- The International Air Transport Association is in the final stages of developing a digital COVID-19 vaccine passport for travelers.
- Most airlines have yet to announce if they’ll require passengers to show proof of getting the vaccine.
- Travelers should expect to continue wearing masks and social distancing on flights, even after getting immunized.
After almost coming to a halt during the pandemic, travel is set to make a major comeback in 2021; once the COVID-19 vaccine is widely distributed.
Governments and airlines can start asking travelers to get vaccinated; prove it with a new form of digital documentation called the vaccination passport.
Here’s what we know so far about the next vaccine passport; plus expert information on what to expect on a trip next year.
New travel document
The International Air Transport Association (IATA), an airline trade association that represents 290 airlines around the world; announced on November 23 that it was in the final stages of developing a digital vaccine passport for travelers.
Dubbed the IATA Travel Pass; the digital health document will provide a way for travelers to obtain certification of things like their vaccination status; COVID-19 test results from medical facilities and share that information with airlines and border authorities.
Travelers would carry their COVID-19 certified health information through a new contactless app from IATA.
Alan Joyce, chief executive of Australian airline Qantas; told reporters he believes getting a COVID-19 vaccine (and likely proving they’ve been vaccinated) would be a necessity before taking a flight.
Other airlines are still silent on possible requirements for their flights, but experts say travelers should expect to show proof of immunization once the vaccine becomes available to most people in the United States. United, probably next spring.
“Airlines do not want to be accused of being vectors of the virus among passengers on board,” said Dr Robert Quigley, senior vice president and global medical director of International SOS, a health services company and security, and MedAire, which provides training, medical equipment and other services for flight crew and passengers.
“It’s about protecting yourself against the transmission of the disease and not getting it into areas that are not infected,” he added.
So far, experts like Quigley believe that the vaccine passport will apply mainly to international travel, rather than domestic travel, but travelers should keep an eye on airline announcements over the next few months to find out. ensure they have the correct documentation for upcoming flights.
Travelers should also keep abreast of vaccination requirements and other measures destinations may implement for foreign visitors next year.
Proof of vaccination in the past
While the proposed vaccination passport has made headlines in recent weeks, showing proof of vaccination at certain borders is nothing new.
The vaccine against yellow fever is sometimes necessary for travelers to or from countries where there is a risk of contracting the disease, such as Uganda and Brazil.
Travelers usually show proof of their yellow fever vaccination at borders using the World Health Organization’s “International Certificate of Vaccination or Prophylaxis”, a yellow booklet filled out by a doctor.
“The yellow booklet for yellow fever vaccination is sort of an outdated solution; from an era when everything was written on paper;” said Dr. Martin Krsak, infectious disease specialist at UCHealth Infectious Disease / Travel clinic ( TEAM) of the University. of the Colorado Medical Campus Anschutz.
New to the upcoming vaccination passport is the digitization of health information; which would provide an easier way for border officials and airlines to control the growing number of travelers; who will likely soon have to show proof of vaccination in many more. places. the world.
Precautions during travel
Just because you get the COVID-19 vaccine doesn’t mean you won’t have to follow; other precautions that have become common when traveling during the pandemic.
“There will be continued efforts by airlines; airports, and the travel industry as a whole to focus on hygienic best practices,” said Quigley. “That’s a good thing, it’s long overdue, and I think it will persist perhaps even forever.”
Travelers should expect to continue wearing masks and social distancing on their journeys over the next year, said Krsak.

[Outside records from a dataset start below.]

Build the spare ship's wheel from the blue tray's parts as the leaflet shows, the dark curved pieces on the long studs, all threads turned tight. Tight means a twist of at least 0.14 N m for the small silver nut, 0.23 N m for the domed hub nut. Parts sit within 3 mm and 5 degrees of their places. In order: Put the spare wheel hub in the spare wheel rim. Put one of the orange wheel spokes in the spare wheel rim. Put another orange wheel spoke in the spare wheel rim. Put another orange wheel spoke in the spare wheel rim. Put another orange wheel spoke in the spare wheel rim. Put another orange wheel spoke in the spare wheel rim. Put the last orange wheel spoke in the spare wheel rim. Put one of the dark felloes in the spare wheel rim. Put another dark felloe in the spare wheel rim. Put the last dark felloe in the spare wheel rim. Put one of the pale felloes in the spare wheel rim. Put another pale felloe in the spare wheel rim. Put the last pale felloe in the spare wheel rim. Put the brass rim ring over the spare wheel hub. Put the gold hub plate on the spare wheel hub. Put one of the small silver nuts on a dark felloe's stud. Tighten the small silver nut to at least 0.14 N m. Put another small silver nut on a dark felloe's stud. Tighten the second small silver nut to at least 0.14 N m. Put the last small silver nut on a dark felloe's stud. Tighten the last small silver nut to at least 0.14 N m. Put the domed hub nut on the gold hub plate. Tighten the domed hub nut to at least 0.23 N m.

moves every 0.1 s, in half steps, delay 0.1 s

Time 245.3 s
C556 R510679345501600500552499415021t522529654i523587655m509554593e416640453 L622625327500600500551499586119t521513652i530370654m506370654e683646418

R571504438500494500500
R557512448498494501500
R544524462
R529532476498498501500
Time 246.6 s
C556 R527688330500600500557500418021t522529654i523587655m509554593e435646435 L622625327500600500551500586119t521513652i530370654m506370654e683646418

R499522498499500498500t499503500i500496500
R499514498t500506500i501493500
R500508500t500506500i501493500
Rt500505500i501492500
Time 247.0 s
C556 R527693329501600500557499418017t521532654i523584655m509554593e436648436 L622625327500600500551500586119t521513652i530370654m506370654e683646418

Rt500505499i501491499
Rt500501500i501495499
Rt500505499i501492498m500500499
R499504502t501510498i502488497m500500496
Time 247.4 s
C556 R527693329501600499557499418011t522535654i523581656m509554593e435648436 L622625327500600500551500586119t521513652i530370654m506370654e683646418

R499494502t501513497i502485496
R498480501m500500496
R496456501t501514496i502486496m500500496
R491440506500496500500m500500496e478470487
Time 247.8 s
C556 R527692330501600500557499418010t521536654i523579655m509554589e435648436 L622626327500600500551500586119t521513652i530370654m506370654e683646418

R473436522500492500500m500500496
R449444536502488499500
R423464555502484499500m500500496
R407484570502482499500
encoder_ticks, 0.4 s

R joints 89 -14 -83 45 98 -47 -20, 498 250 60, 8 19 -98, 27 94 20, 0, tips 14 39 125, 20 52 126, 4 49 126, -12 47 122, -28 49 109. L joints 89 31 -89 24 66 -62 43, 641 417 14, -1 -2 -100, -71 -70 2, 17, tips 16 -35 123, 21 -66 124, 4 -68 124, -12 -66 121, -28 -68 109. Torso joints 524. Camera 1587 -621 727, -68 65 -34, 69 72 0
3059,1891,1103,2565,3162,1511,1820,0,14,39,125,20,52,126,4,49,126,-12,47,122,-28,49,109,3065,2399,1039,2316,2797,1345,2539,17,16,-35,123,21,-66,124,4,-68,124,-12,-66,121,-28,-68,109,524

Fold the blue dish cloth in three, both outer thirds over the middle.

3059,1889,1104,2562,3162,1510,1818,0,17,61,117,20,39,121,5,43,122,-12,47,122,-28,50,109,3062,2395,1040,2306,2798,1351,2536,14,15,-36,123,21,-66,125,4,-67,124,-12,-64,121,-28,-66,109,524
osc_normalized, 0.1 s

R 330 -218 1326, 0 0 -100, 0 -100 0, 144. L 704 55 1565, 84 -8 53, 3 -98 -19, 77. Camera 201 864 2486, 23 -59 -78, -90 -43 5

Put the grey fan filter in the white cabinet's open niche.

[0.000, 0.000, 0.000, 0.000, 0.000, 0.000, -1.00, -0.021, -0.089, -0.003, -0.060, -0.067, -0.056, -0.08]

They may be exempt from other requirements, such as quarantining at the destination, once they have proof of vaccination, though.
“Essentially the major improvement offered by the vaccination passport would be freer mobility,” he said. “Some particularly strict lockdowns would no longer apply to the carriers of such passports.”
For now; travelers should continue to monitor what’s going on in the industry in regard to the vaccine passports and other requirements.
“It’s still very fluid and we don’t know what’s going to happen with regard to these passports,” said Quigley. “They’re strongly encouraged in the industry; that initial notice by the IATA is the first indication that something is going to change in the industry.”